Fortunately for us, Dave Covington of Covingtons Cycle City in Woodward, Oklahoma, remembered the allure of his turquoise wax stick in transforming faithful customer Wenton Walker’s 2011 Road Glide into a downright sexy showcase of his complement of parts, accessories, and creativity. Specifically, Pro Auto Body, also of Woodward, tailored the skintight dress of candy PPG turquoise paint that clothes this Harley hottie. Brian Loker added more sensuality by graphically cutting seductive slits in the saddlebags, gas tank, and fairing, teasing a sexy chemise underneath. You could think of her as a Hollywood debutante showing a little skin on the red carpet to coax her way onto a few best-dressed lists. The 26-inch Covingtons Spyder wheel up front serves as the buxom rack on this voluptuous vixen. Adding to the diva attitude is the Sinister Up Yours 2-into-1 exhaust jutting out from the 103ci Stage 4 engine, as if to flip the bird to onlookers while sneering, “Hey, buddy, eyes up here!” True enough, this jezebel begs to be gawked at—your tongue hanging out like Gregory Hines’ eunuch in History of the World: Part I.
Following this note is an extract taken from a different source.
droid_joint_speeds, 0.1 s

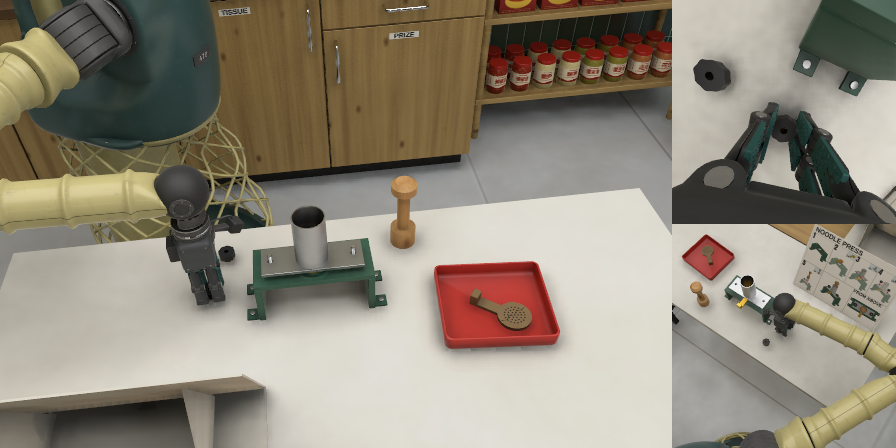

“Every year we try to build one or two bikes to show all our parts and what we do,” Dave explains. “We’ll do one pretty radical, super-nice bike to take around to Daytona, Sturgis, Texas, and anywhere else we go.”
Sometimes when you use those less popular, pointed crayons—the “radical” Dave looks to showcase—you are more likely to get noticed. And for your boldness, sometimes the teacher rewards you with a gold star and pins your drawing to the top of the class billboard. With a healthy dose of meticulously crafted, dimpled Covingtons parts and just a dash of that slept-on turquoise, Dave built a real head-turner. Yet he recollects its construction quite matter-of-factly: “It’s a slick bike. Dude rides it all the time. He takes it to every show, and he goes to all of them. It’s cool to have him own our bikes because they get seen for sure.”
Valued just north of $70,000 (by Dave’s estimation), Covingtons’ turquoise starlet commands attention on the rally circuit like Scarlett Johansson in a plunging neckline dress at her latest Tinseltown premiere. Amidst the hundreds, if not thousands, of bikes on display at any given rally, Dave didn’t just stick his black crayon back in the sharpener for another go; no, he brought sexy back.